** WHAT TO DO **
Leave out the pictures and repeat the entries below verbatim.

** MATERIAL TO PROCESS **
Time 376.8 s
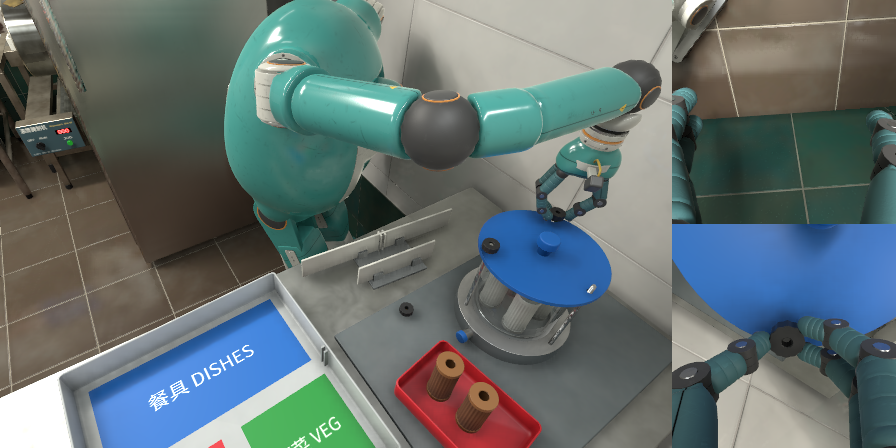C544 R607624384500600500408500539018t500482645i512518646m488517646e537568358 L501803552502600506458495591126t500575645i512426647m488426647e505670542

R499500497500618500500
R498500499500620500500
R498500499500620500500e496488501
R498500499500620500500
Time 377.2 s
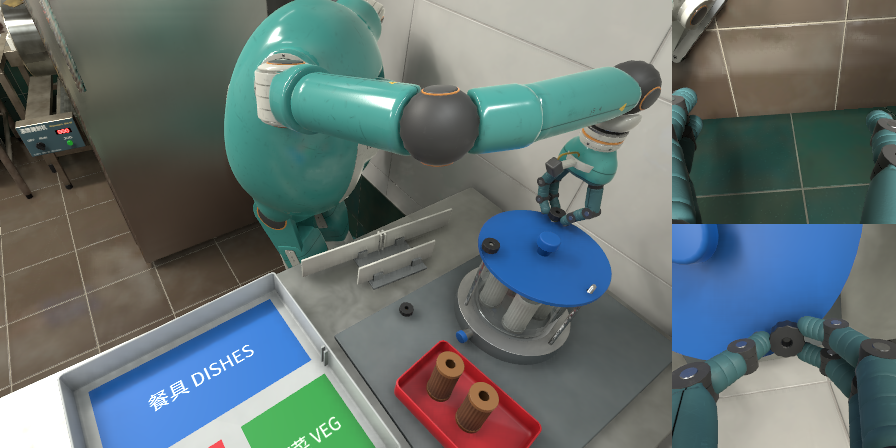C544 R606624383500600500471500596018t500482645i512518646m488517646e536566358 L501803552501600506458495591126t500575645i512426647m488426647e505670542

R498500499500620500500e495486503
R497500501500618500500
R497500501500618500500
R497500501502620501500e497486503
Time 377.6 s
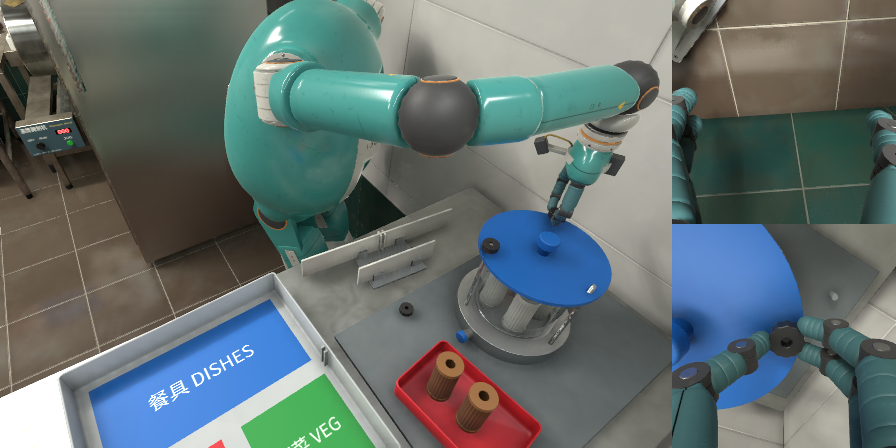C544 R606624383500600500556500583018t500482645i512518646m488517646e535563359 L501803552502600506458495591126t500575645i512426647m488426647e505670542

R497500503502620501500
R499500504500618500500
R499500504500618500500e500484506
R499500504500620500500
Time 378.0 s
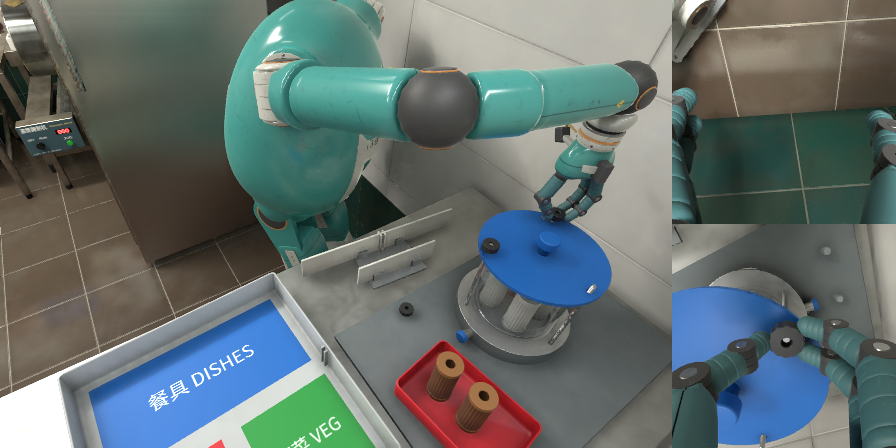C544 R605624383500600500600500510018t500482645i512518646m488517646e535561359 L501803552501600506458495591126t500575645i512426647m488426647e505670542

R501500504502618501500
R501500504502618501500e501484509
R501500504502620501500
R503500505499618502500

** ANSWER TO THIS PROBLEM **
Time 376.8 s
C544 R607624384500600500408500539018t500482645i512518646m488517646e537568358 L501803552502600506458495591126t500575645i512426647m488426647e505670542

R499500497500618500500
R498500499500620500500
R498500499500620500500e496488501
R498500499500620500500
Time 377.2 s
C544 R606624383500600500471500596018t500482645i512518646m488517646e536566358 L501803552501600506458495591126t500575645i512426647m488426647e505670542

R498500499500620500500e495486503
R497500501500618500500
R497500501500618500500
R497500501502620501500e497486503
Time 377.6 s
C544 R606624383500600500556500583018t500482645i512518646m488517646e535563359 L501803552502600506458495591126t500575645i512426647m488426647e505670542

R497500503502620501500
R499500504500618500500
R499500504500618500500e500484506
R499500504500620500500
Time 378.0 s
C544 R605624383500600500600500510018t500482645i512518646m488517646e535561359 L501803552501600506458495591126t500575645i512426647m488426647e505670542

R501500504502618501500
R501500504502618501500e501484509
R501500504502620501500
R503500505499618502500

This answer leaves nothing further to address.